Al sabio del Norte le agradaban las entrevistas personales o los grandes grupos. En la primeras parecía encontrar en el interlocutor (generalmente, grabador en mano) el registro histórico de sus verdades y lo comprobaba por el interés que despertaba con sus monólogos y por el brillo de sus ojos al descubrir en sus palabras los reflejos de la verdad. Con los grupos gozaba porque sabía que podía llegar a más gente y que -- a través de ellos -- la verdad se podían volver expansiva, casi universal. Ellos también sabían por el tono de la voz cuando el encuentro finalizaba y partían orgulloso por el caudal de anotaciones, conocimientos, mensajes y verdades (casi sagradas) que habían atesorado.

Curiosamente, ni los vecinos del pueblo ni los visitantes solían recurrir a los dos filósofos a la vez. Partidarios ocasionales o deliberados de uno o de otro, preferían mantenerse fieles a su estilo. No generaban bandos o antipatías sino tolerancia y respeto.

El paso del tiempo, con implacable persistencia, fue diluyendo las noches y los días. En un breve período murieron los dos sabios. El filósofo del Norte murió en un tibio amanecer de octubre, rodeado por sus seguidores más consecuentes. El sabio del Sur murió en una plácida tarde estival, cuando un grupo de visitantes abandonaba la casa. A partir de entonces el pueblo, el río, la montaña, el camino se quedaron un poco huérfanos, añorando tiempos pasados. Uno y otro, prolongando una mágica simetría fueron sepultados en sendos valles: cada uno en la suave ladera de las montañas, las mismas que servían de marco a cada una de las viviendas.

La casa del Filósofo de la Entrada (Norte) se convirtió rápidamente en un Centro Cultural y académicos de prestigio, al que acudían desde remotos lugares para estudiar los libros del sabios, hacer las interpretaciones, ordenar sus escritos, publicar sus obras, divulgar sus ideas, repetir sus enseñanzas.

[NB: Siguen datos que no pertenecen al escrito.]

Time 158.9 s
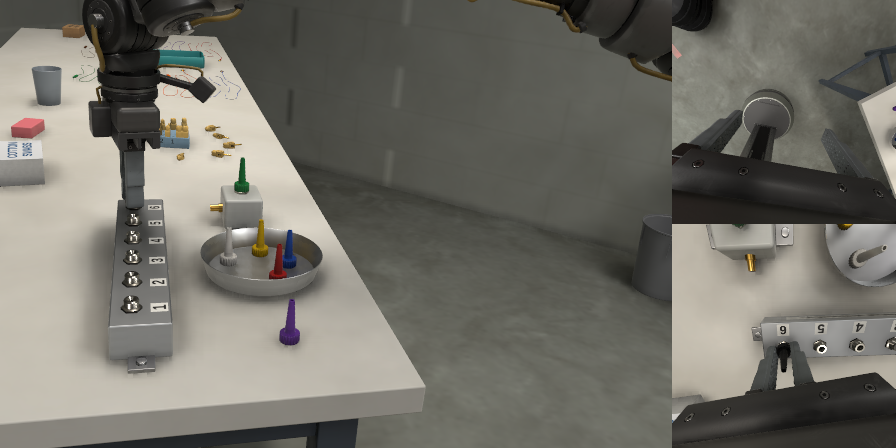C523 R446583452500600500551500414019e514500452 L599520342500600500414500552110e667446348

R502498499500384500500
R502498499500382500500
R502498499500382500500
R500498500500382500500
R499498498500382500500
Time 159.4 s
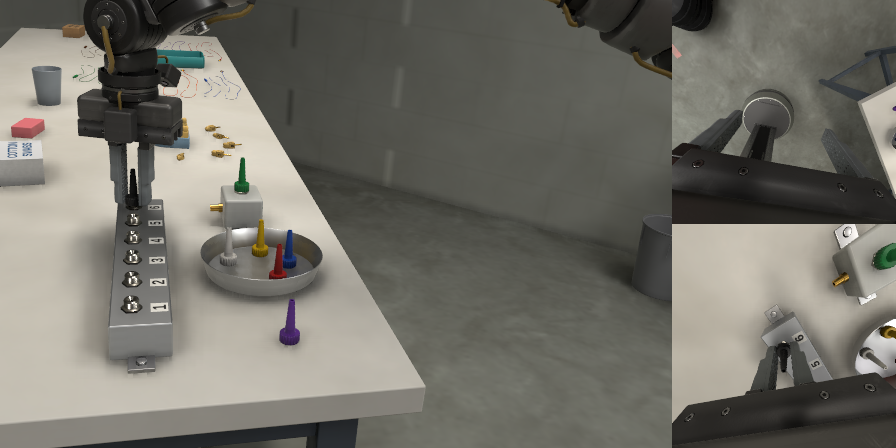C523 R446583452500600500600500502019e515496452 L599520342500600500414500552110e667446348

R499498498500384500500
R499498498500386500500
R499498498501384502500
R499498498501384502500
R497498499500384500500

La sencilla casa del Sabio de la salida (Sur) se convirtió en una escuela. Sus libros, sus escritos y sus pertenencias fueron utilizados para continuar con el espíritu de búsqueda de su antiguo morador. Entre aquellas sabias paredes se respiraba la necesidad de no detenerse en ningún conocimiento definitivo, en multiplicar las preguntas, en relativizar el valor de las respuestas.

Junto a la tumba del Sabio del Norte nació un árbol sólido y frondoso: se convirtió en un lugar de referencia para tantos visitantes que acudían a recordarlo y venerarlo; encontraban bajos sus ramas sombra, seguridad y protección. En el otro extremo, en el valle del Sur, junto a la tumba nació un árbol cargado de frutas que, sin reparar en las estaciones, se prodigaban en alimento para los visitantes.

A veces, en ciertas noches de verano y en algunas frías mañanas de otoño, sobrevuela de un extremo a otro del pueblo, un espíritu inquieto preguntando y preguntando. “¿Cuál de los dos era realmente sabio? ¿Quién era realmente el filósofo y tenía la habilidad para proponer el ingreso en el terreno del pensamiento? ¿En cuál de ellos moraba el tesoro de la verdad?